City-wide rezoning of New York City

City of Yes, formally City of Yes for Housing Opportunity, is a city-wide rezoning of New York City passed in 2024. It was the most extensive set of zoning changes since 1961. It is expected to add 82,000 new housing units over 15 years. Per the New York City Department of City Planning, it would create more homes accessible to those at lower incomes over the 15 years than all of New York's inclusionary housing programs since the 1980s.

== Provisions ==
Rezoning provisions included:
- Implementation of a Universal Affordability Preference policy, allowing buildings in medium and high density districts to add 20% more housing, provided the marginal homes are income-restricted and affordable to residents making 60% of the area median income
- Legalization of accessory dwelling units in single family homes and duplexes in low-density districts.
- Expansion of conversions of offices to residential spaces
- Legalization of 2-4 stories of housing above commercial ground floors in low-density areas
- Legalization of modestly sized apartment buildings by transit corridors in low-density residential areas to achieve transit-oriented development
- End of parking mandates in Manhattan, Long Island City, and neighborhoods in Brooklyn and Queens adjoining the East River in the designated "Inner Transit Zone", including Sunset Park, Windsor Terrace, Gowanus, Boerum Hill, Downtown Brooklyn, Prospect Heights, Crown Heights, Bed-Stuy, Clinton Hill, Williamsburg, Greenpoint, Sunnyside, Woodside, Jackson Heights, and Astoria.
- Modification of zoning rules to allow more small & shared housing, including apartments with shared kitchens.

== Legislative history ==
The rezoning was passed in the New York City Council with a vote of 31 for, 20 against.

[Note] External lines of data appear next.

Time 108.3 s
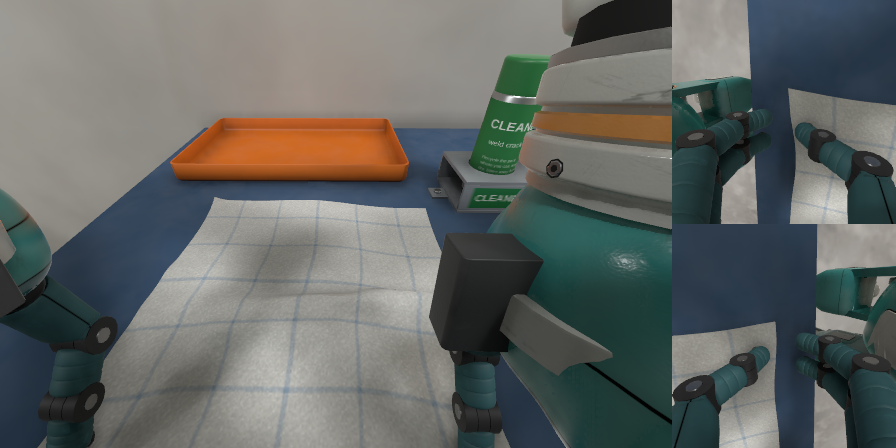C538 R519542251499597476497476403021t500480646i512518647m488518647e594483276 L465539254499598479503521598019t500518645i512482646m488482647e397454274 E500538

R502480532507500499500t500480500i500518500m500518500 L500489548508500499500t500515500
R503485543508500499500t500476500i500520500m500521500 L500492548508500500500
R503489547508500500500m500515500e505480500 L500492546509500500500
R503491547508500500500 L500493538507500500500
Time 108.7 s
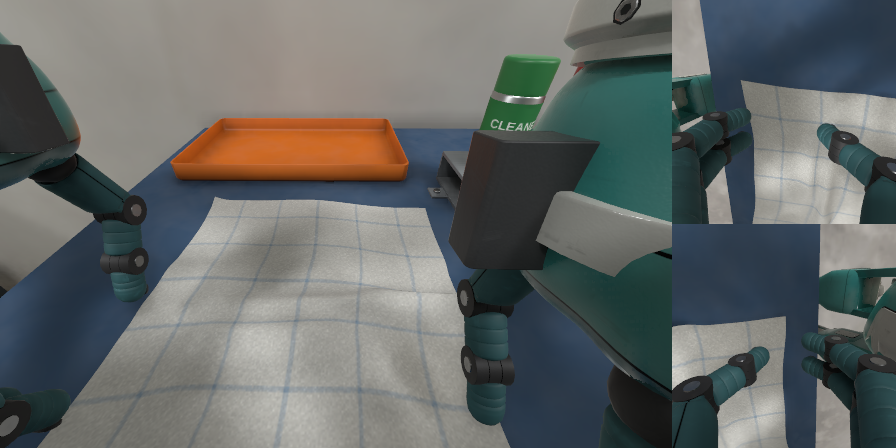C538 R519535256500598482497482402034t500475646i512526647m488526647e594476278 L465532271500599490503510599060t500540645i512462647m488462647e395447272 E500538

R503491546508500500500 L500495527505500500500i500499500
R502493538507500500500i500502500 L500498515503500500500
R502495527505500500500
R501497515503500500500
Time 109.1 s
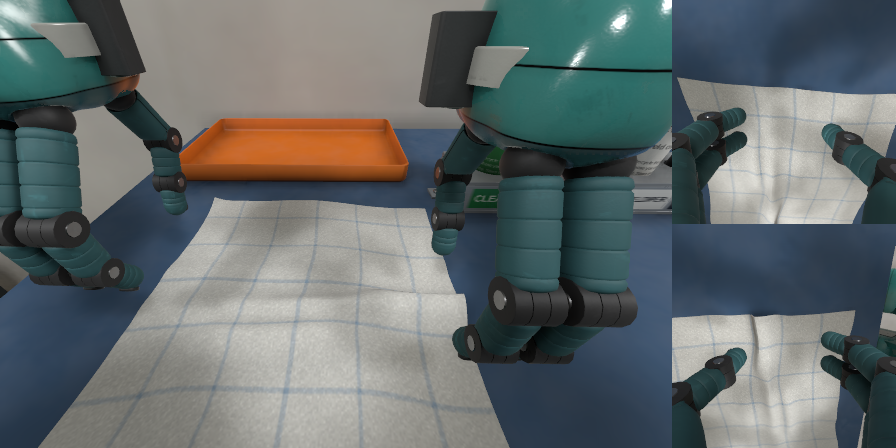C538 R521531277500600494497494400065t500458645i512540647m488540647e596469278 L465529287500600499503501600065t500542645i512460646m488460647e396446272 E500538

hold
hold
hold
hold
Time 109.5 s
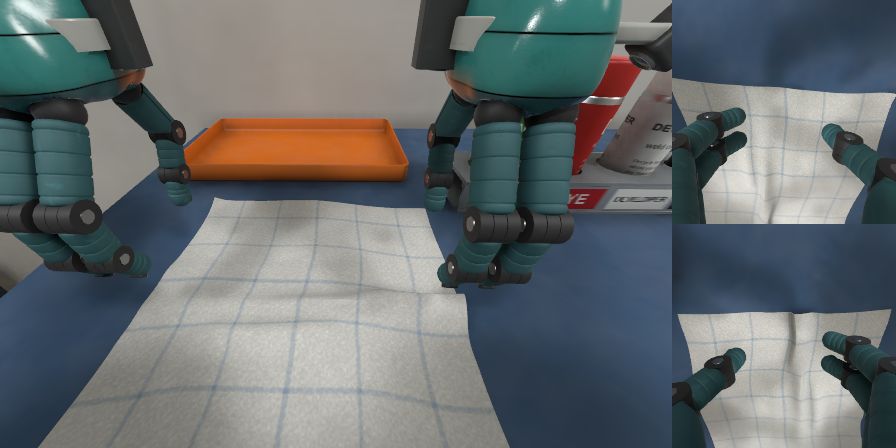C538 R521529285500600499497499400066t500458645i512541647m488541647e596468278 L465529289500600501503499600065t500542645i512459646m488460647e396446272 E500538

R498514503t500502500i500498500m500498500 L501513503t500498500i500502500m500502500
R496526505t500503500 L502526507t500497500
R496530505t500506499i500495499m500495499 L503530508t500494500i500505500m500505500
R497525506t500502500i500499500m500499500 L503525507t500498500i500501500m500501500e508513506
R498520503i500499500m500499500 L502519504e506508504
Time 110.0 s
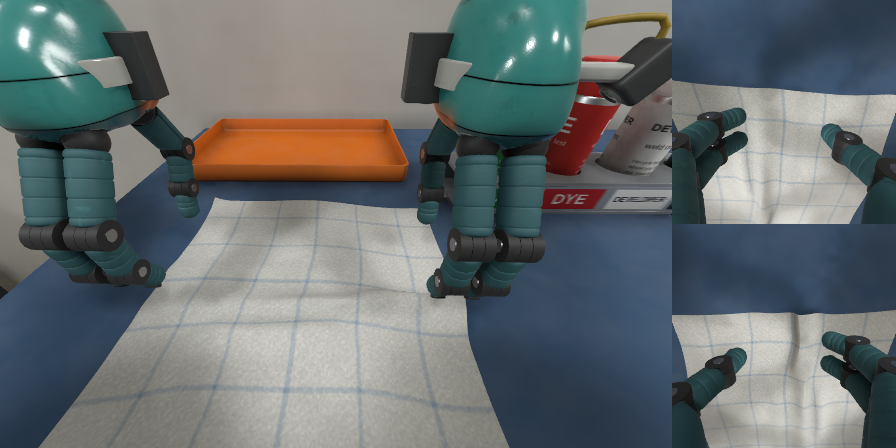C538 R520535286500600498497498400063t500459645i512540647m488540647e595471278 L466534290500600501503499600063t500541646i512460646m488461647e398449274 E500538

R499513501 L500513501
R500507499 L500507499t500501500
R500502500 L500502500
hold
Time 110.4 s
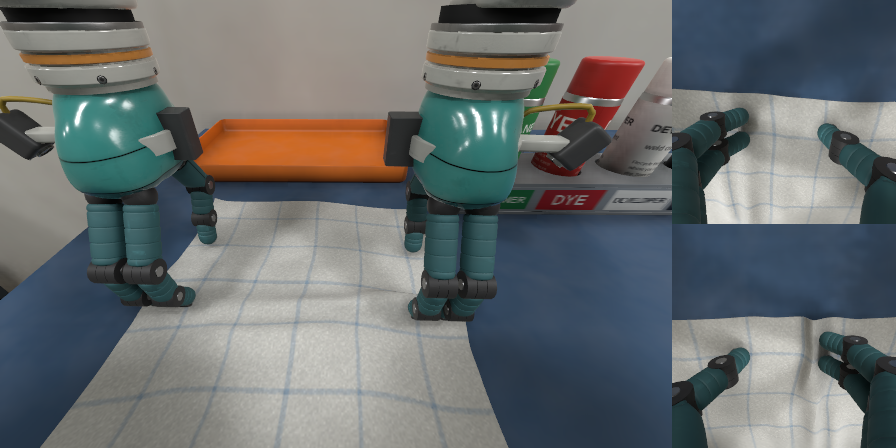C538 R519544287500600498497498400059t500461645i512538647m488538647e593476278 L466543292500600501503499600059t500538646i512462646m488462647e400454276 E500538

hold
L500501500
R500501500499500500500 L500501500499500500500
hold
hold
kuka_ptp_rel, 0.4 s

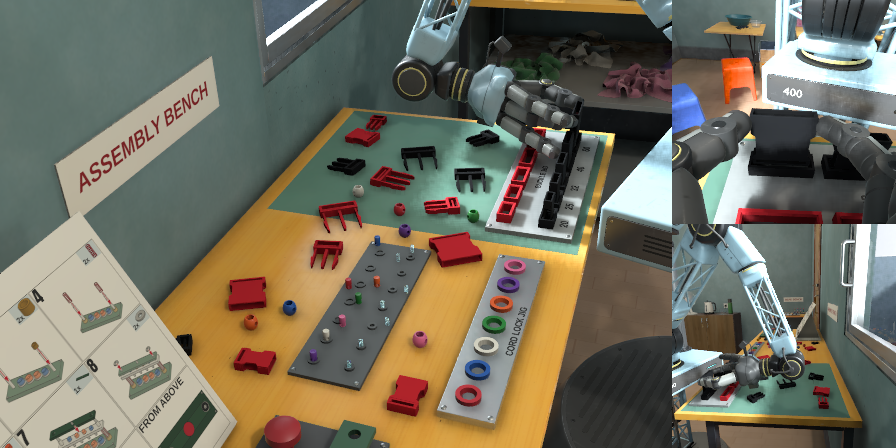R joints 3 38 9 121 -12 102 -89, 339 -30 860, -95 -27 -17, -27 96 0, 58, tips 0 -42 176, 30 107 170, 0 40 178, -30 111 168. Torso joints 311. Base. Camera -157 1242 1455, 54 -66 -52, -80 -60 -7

It modified on the plan, originally proposed by the office of the mayor, Eric Adams, adding incentives to provide more affordable units in exchange for more opportunities to build, while restricting where accessory dwelling units could be built, reducing the radius around train stations in which 3-5 story apartment buildings would be legalized in low-density areas, and maintaining parking mandates in parts of the outer boroughs.

Community boards were more skeptical of the proposal, while borough presidents for every borough except Staten Island endorsed the plan.